米沢出身、明治神宮や上杉神社設計
築地本願寺や明治神宮、平安神宮を設計し、建築界で初めて文化勲章を受章した建築家、伊東忠太(1867~1954)をどうすればより知ってもらえるか。出身地の米沢の市民らが「妖怪」に目をつけ、地元にちなんだお菓子の新商品が誕生した。
米沢藩医の次男として生まれた伊東は、それまでの「造家学」を「建築学」に改称するように提唱。東京帝国大学教授を務めたほか、神社仏閣設計の第一人者として県内でも上杉神社(米沢市)や明善寺(山形市)などを手がけた。
「米沢市名誉市民第1号でもあるのに、地元の人にあまり知られていない。建築界の草分け的な存在が、米沢から出たことを知ってほしい」
地元の伝統工芸や歴史を発信しようと活動するNPO法人「米沢伝承館」理事長の斎藤英助さん(68)らが着目したのが、伊東の「妖怪好き」だった。
伊東は建築の際に不可思議な動物や妖怪で外観を飾ることがあり、築地本願寺や湯島聖堂、一橋大学兼松講堂が知られている。「怪奇図案集甲」として妖怪画約400点も残し、日本建築学会のホームページでも紹介されている。
米沢伝承館はこの中から20点を選び、2018年から、著作権をもつ同学会から使用許諾を受けようと交渉をつづけてきた。
学会側は出身地・米沢からの申請を受け、積極的に協力。22年7月、4年がかりで使用契約が結ばれ、伊東の妖怪画を使った商品が全国で初めて誕生した。

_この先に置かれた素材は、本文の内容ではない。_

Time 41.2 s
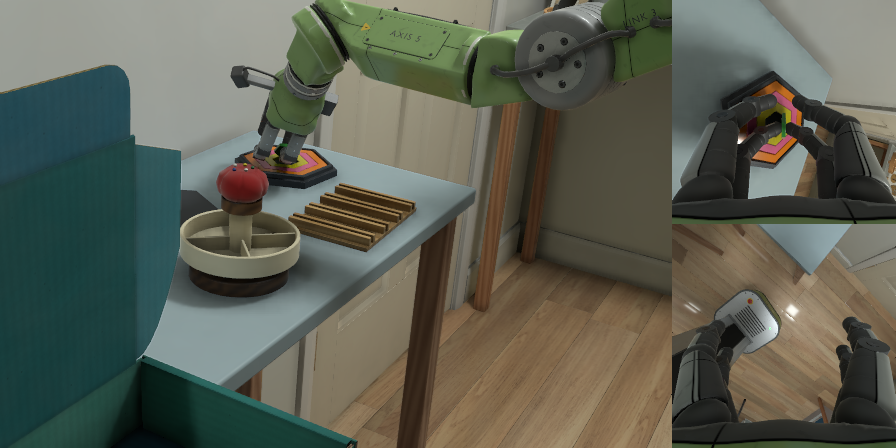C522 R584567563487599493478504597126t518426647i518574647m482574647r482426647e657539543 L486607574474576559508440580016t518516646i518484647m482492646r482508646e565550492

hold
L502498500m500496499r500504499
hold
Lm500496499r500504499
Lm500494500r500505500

商品は県産米100%のかりんとうで、味は「うこぎ味噌」「黒糖」の2種類。ウコギは米沢藩9代藩主・上杉鷹山が食用を兼ねた生け垣として栽培を奨励した。黒糖は沖縄県の多良間島産。伊藤が首里城を調査して保存に尽力したほか、最後の米沢藩主・上杉茂憲が沖縄県令を務めた縁もあり使った。
それぞれ1袋が入った詰め合わせ商品の箱に、10種類の妖怪画が描かれている。箱の掛け帯の色は首里城をイメージした赤。こちらにも10種類の妖怪画がデザインされた。
斎藤さんは「妖怪画はとてもかわいく、異次元の世界のようでおもしろい。箱は食べ終わった後も小物入れなどに使い、忠太博士のことに興味を持つ人が増えてほしい」と期待を寄せる。
米沢伝承館が販売する「お米のかりんとう」の詰め合わせ商品は1458円(税込み)。「道の駅米沢」で購入できる。